Fibromelanosis. It’s a pigment mutation.

According to one study, more than 25 avian breeds with fibromelanosis are known “and almost all of them originate from Southeastern Asia.”

The most common is called the “Silkie,” a chicken with monochromatic feathers that resemble kitten fur. It’s far less rare than the ayam cemani and more often consumed, particularly in China and Vietnam.

WHAT DO BUYERS DO WITH THESE CHICKENS?

At Tri’s farm, she says, they usually cut the ayam cemani open, drain its blood into a bag and throw its resplendently feathered body in the dirt.

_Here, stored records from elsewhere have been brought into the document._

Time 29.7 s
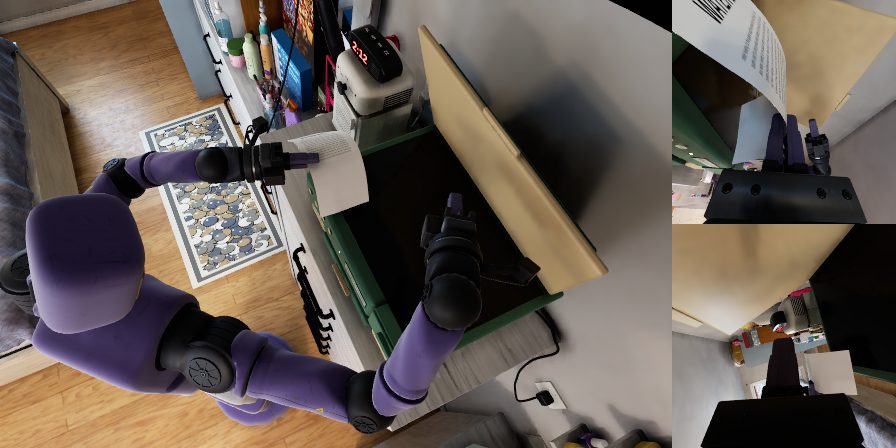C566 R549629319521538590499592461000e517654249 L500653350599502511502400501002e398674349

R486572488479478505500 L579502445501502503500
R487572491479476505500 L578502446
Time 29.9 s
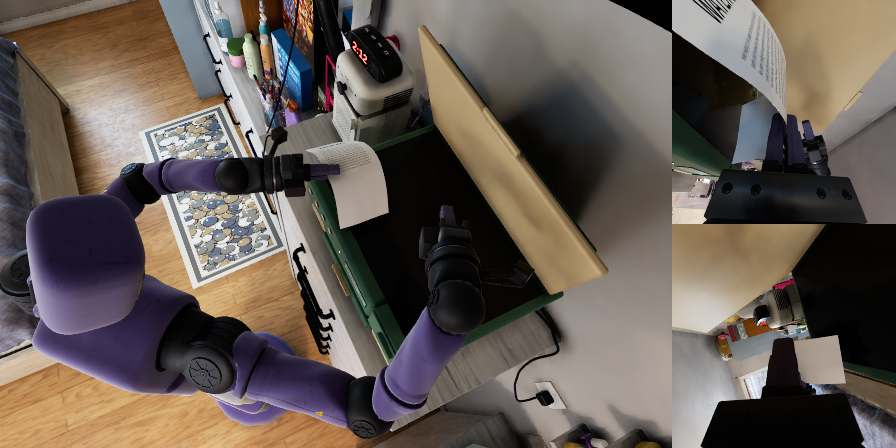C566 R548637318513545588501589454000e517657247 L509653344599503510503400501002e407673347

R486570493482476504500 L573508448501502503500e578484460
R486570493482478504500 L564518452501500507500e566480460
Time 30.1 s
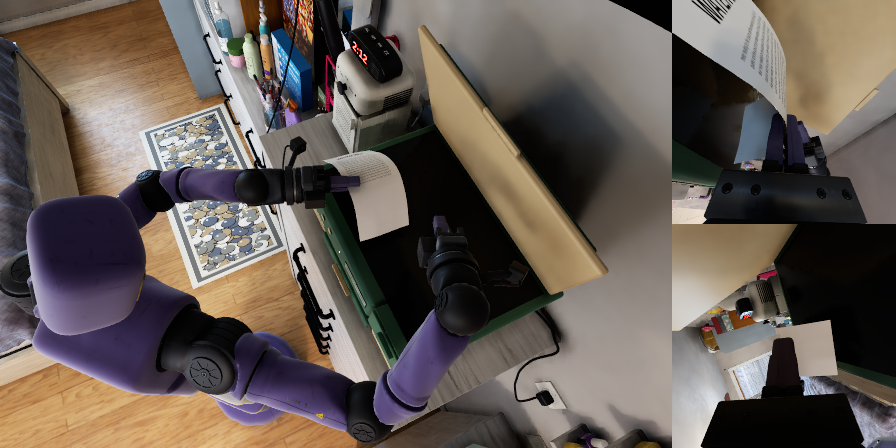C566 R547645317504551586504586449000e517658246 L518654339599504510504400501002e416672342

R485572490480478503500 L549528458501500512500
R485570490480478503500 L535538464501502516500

This is somewhat confounding to Firdaus, who adores the birds. He handles them gingerly and gives them gourmet feed: rice flecked with bits of corn and fish. (Basic chickens get plain white rice scraps.)

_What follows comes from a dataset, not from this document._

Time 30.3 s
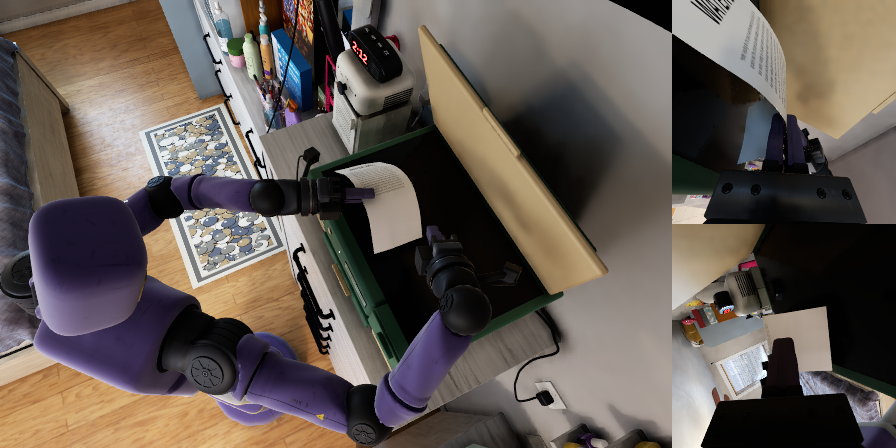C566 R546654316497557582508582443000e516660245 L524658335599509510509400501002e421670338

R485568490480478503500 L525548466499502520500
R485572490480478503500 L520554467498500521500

“You don’t want to stress them out. They’re quite delicate,” he says. “We have to come to them in a peaceful manner so they feel no panic.”

WHAT DOES IT TASTE LIKE?

Not as otherworldly as it looks.

When buyers leave behind an ayam cemani carcass, Tri will scoop it from the mud. She’ll boil and pluck away its feathers, each one the color of shimmering onyx.

Then she’ll toss it in a wok, fry its jet-black meat in oil and serve it over a bed of rice.

“It looks weird,” Tri says. “But it tastes just like regular chicken.”